08. Slicing ndarrays

Slicing ndarrays

NumPy 4 V1

As we mentioned earlier, in addition to being able to access individual elements one at a time, NumPy provides a way to access subsets of ndarrays. This is known as slicing. Slicing is performed by combining indices with the colon : symbol inside the square brackets. In general you will come across three types of slicing:

1. ndarray[start:end]
2. ndarray[start:]
3. ndarray[:end]

The first method is used to select elements between the start and end indices. The second method is used to select all elements from the start index till the last index. The third method is used to select all elements from the first index till the end index. We should note that in methods one and three, the end index is excluded. We should also note that since ndarrays can be multidimensional, when doing slicing you usually have to specify a slice for each dimension of the array.

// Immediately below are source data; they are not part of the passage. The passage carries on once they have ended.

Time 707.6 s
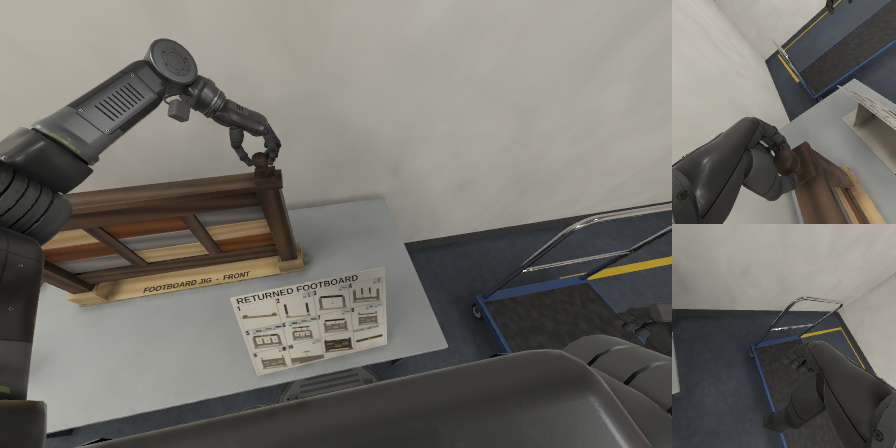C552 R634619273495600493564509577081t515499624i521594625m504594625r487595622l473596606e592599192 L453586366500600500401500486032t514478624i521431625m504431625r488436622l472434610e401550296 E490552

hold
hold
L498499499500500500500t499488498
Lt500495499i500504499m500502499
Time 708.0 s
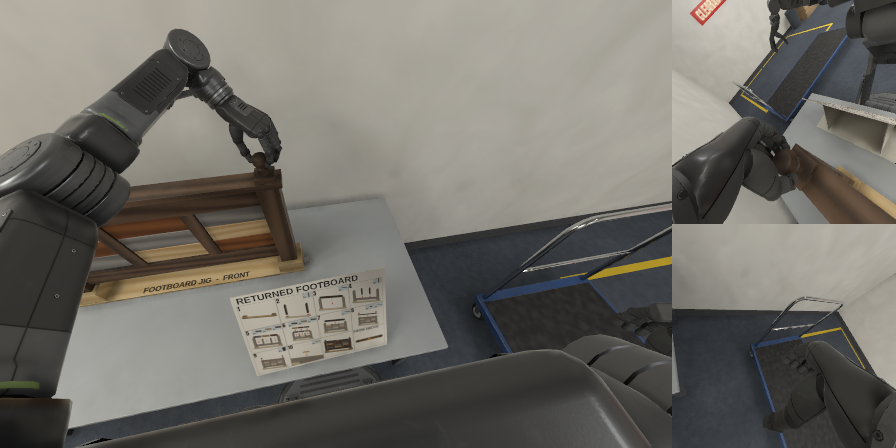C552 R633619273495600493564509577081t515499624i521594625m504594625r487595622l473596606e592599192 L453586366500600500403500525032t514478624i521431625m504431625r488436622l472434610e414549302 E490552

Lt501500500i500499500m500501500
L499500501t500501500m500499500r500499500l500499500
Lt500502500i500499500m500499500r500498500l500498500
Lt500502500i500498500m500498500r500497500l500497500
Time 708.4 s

We will now see some examples of how to use the above methods to select different subsets of a rank 2 ndarray.

Example 1. Slicing in a 2-D ndarray

# We create a 4 x 5 ndarray that contains integers from 0 to 19
X = np.arange(20).reshape(4, 5)

# We print X
print()
print('X = \n', X)
print()

# We select all the elements that are in the 2nd through 4th rows and in the 3rd to 5th columns
Z = X[1:4,2:5]

# We print Z
print('Z = \n', Z)

# We can select the same elements as above using method 2
W = X[1:,2:5]

# We print W
print()
print('W = \n', W)

# We select all the elements that are in the 1st through 3rd rows and in the 3rd to 4th columns
Y = X[:3,2:5]

# We print Y
print()
print('Y = \n', Y)

# We select all the elements in the 3rd row
v = X[2,:]

# We print v
print()
print('v = ', v)

# We select all the elements in the 3rd column
q = X[:,2]

# We print q
print()
print('q = ', q)

# We select all the elements in the 3rd column but return a rank 2 ndarray
R = X[:,2:3]

# We print R
print()
print('R = \n', R)

X =
[[ 0 1 2 3 4]
 [ 5 6 7 8 9]
 [10 11 12 13 14]
 [15 16 17 18 19]]

Z =
[[ 7 8 9]
 [12 13 14]
 [17 18 19]]

W =
[[ 7 8 9]
 [12 13 14]
 [17 18 19]]

Y =
[[ 2 3 4]
 [ 7 8 9]
 [12 13 14]]

v = [10 11 12 13 14]

q = [ 2 7 12 17]

R =
[[ 2]
 [ 7]
 [12]
 [17]]

Notice that when we selected all the elements in the 3rd column, variable q above, the slice returned a rank 1 ndarray instead of a rank 2 ndarray. However, slicing X in a slightly different way, variable R above, we can actually get a rank 2 ndarray instead.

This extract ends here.